这段代码将查找所有包含至少两个连续的 Add 的序列，并将所有这些序列保存到一个以逗号分隔的单个变量中。

示例数据：

data have;
    input t1$ t2$ t3$ t4$ t5$ t6$ t7$ t8$ t9$ t10$;
    datalines;
Add Add No Add No Add . No Add .
Add No Add Add Add Add . . No .
Add Add Add No Add Add Add Add . .
;
run;

代码：

data want;
    set have;

    array t[*] t:;
    array col[10] $;
    length sequences $50.;

    /* 检查当前值和前一个值是否为 'Add' */
    do i = 1 to dim(t);
        if(i > 1 AND t[i] = 'Add' AND t[i-1] = 'Add') then do;
            col[i]   = vname(t[i]);
            col[i-1] = vname(t[i-1]);
        end;
    end;

    /* 为每个序列创建逗号分隔的列表。例如：
       t1-t3,t3-t5
       t1-t4
       等等
    */
    flag_start = 0;

    do i = 1 to dim(col);

        /* 找到序列的起始位置 */
        if(col[i] NE ' ' AND NOT flag_start) then do;
            seq_start  = col[i];
            flag_start = 1;
        end;

        /* 找到序列的结束位置 */
        if(col[i] = ' ' AND flag_start) then do;
            seq_end    = col[i-1];
            flag_start = 0;
        end;

        /* 如果我们在序列之间，计算序列范围并保存它 */
        if(i > 1 AND col[i] = ' ' AND col[i-1] NE ' ') then do;
            seq_range = cats(seq_start, '-', seq_end);
            sequences = catx(',', sequences, seq_range);
        end;
    end;

    drop i flag_start seq_start seq_end seq_range col:;
run;

输出：

t1	t2	t3	t4	t5	t6	t7	t8	t9	t10	sequences
Add	Add	No	Add	No	Add		No	Add		t1-t2
Add	No	Add	Add	Add	Add			No		t3-t6
Add	Add	Add	No	Add	Add	Add	Add			t1-t3,t5-t8

英文:

This code will find all sequences of Add where there are at least two Adds in a row and save all of the sequences to a single comma-separated variable.

Sample data:

data have;
    input t1$ t2$ t3$ t4$ t5$ t6$ t7$ t8$ t9$ t10$;
    datalines;
Add Add No Add No Add . No Add .
Add No Add Add Add Add . . No .
Add Add Add No Add Add Add Add . .
;
run;

Code:

data want;
    set have;

    array t[*] t:;
    array col[10] $;
    length sequences $50.;

    /* Check if the current and previous value is &#39;Add&#39; */
    do i = 1 to dim(t);
        if(i &gt; 1 AND t[i] = &#39;Add&#39; AND t[i-1] = &#39;Add&#39;) then do;
            col[i]   = vname(t[i]);
            col[i-1] = vname(t[i-1]);
        end;
    end;

    /* Create a comma-separated list for each sequence.

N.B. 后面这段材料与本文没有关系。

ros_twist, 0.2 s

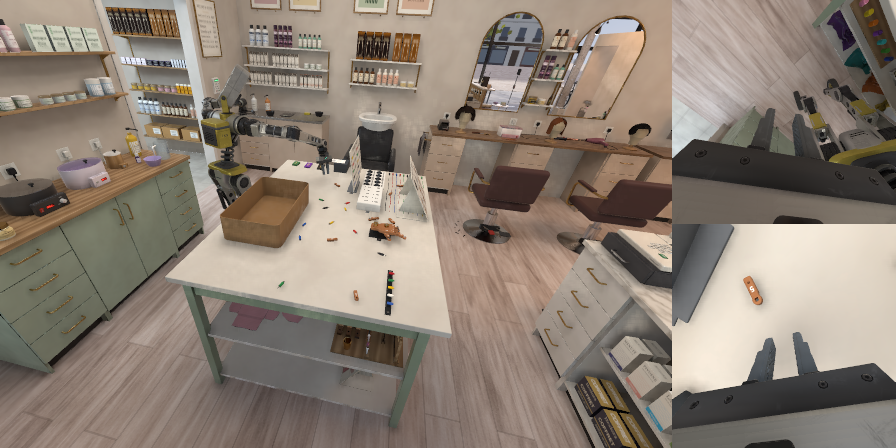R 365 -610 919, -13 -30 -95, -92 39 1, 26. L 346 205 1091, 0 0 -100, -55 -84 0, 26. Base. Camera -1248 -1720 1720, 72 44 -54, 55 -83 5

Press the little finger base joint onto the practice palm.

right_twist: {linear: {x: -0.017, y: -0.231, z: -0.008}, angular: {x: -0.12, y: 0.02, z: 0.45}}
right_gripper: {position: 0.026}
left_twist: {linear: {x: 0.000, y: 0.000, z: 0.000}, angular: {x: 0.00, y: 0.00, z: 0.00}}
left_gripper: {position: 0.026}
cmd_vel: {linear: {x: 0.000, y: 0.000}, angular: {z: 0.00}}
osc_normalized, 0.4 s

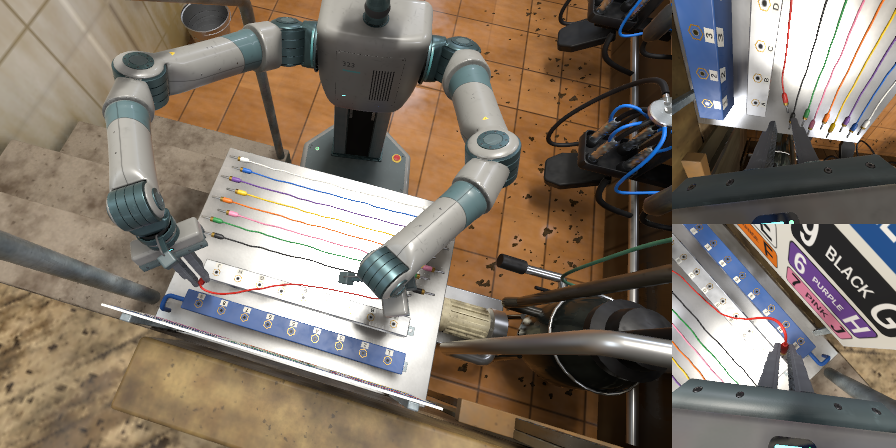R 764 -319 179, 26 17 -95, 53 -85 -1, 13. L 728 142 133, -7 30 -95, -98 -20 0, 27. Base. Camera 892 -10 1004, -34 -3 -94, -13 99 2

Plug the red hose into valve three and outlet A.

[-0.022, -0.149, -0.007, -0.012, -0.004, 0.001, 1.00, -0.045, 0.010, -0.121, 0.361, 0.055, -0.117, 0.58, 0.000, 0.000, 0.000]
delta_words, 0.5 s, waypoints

For example:
       t1-t3,t3-t5
       t1-t4
       etc.
    */
    flag_start = 0;

    do i = 1 to dim(col);
        
        /* Find the start of the sequence */
        if(col[i] NE &#39; &#39; AND NOT flag_start) then do;
            seq_start  = col[i];
            flag_start = 1;
        end;

        /* Find the end of the sequence */
        if(col[i] = &#39; &#39; AND flag_start) then do;
            seq_end    = col[i-1];
            flag_start = 0;
        end;

        /* If we are between sequences, calculate the sequence range and save it */
        if(i &gt; 1 AND col[i] = &#39; &#39; AND col[i-1] NE &#39; &#39;) then do;
            seq_range = cats(seq_start, &#39;-&#39;, seq_end);
            sequences = catx(&#39;,&#39;, sequences, seq_range);
        end;
    end;

    drop i flag_start seq_start seq_end seq_range col:;
run;

Output:

t1	t2	t3	t4	t5	t6	t7	t8	t9	t10	sequences
Add	Add	No	Add	No	Add		No	Add		t1-t2
Add	No	Add	Add	Add	Add			No		t3-t6
Add	Add	Add	No	Add	Add	Add	Add			t1-t3,t5-t8

答案2

得分: 1

以下是代码中需要翻译的部分：

"The presence of a target word at a T<index> column can be flagged using a binary value, setting the bits appropriately."

中文翻译：
在 T<index> 列上存在目标单词时，可以使用二进制值进行标记，设置位数相应地。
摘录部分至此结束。